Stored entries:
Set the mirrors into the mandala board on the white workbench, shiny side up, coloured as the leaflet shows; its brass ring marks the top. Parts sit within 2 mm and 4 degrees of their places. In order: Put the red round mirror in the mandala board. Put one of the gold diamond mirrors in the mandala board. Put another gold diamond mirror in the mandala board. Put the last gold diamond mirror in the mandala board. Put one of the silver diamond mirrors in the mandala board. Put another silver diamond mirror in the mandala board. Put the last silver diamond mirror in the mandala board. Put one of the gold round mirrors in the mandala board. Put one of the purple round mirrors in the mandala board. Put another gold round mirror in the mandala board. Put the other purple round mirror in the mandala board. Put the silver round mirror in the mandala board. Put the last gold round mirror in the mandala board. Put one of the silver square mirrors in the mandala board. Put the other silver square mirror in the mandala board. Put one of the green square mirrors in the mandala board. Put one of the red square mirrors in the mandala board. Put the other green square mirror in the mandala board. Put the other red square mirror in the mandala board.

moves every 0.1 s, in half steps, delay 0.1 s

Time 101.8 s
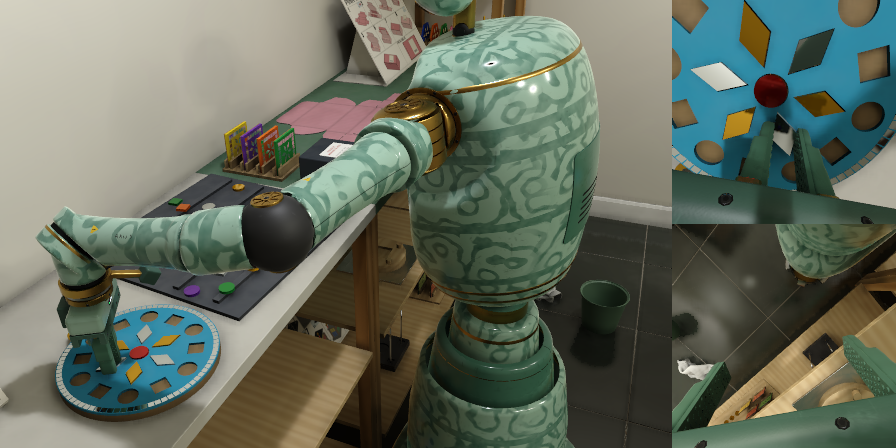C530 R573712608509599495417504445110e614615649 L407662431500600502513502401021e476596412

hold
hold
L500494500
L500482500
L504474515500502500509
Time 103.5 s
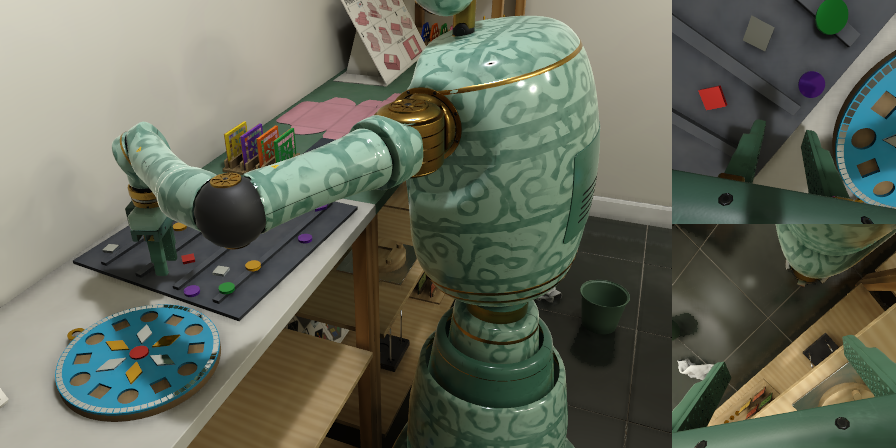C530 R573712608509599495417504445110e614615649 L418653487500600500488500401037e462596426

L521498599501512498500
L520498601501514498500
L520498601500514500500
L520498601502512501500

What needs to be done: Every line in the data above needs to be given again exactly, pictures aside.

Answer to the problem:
Set the mirrors into the mandala board on the white workbench, shiny side up, coloured as the leaflet shows; its brass ring marks the top. Parts sit within 2 mm and 4 degrees of their places. In order: Put the red round mirror in the mandala board. Put one of the gold diamond mirrors in the mandala board. Put another gold diamond mirror in the mandala board. Put the last gold diamond mirror in the mandala board. Put one of the silver diamond mirrors in the mandala board. Put another silver diamond mirror in the mandala board. Put the last silver diamond mirror in the mandala board. Put one of the gold round mirrors in the mandala board. Put one of the purple round mirrors in the mandala board. Put another gold round mirror in the mandala board. Put the other purple round mirror in the mandala board. Put the silver round mirror in the mandala board. Put the last gold round mirror in the mandala board. Put one of the silver square mirrors in the mandala board. Put the other silver square mirror in the mandala board. Put one of the green square mirrors in the mandala board. Put one of the red square mirrors in the mandala board. Put the other green square mirror in the mandala board. Put the other red square mirror in the mandala board.

moves every 0.1 s, in half steps, delay 0.1 s

Time 101.8 s
C530 R573712608509599495417504445110e614615649 L407662431500600502513502401021e476596412

hold
hold
L500494500
L500482500
L504474515500502500509
Time 103.5 s
C530 R573712608509599495417504445110e614615649 L418653487500600500488500401037e462596426

L521498599501512498500
L520498601501514498500
L520498601500514500500
L520498601502512501500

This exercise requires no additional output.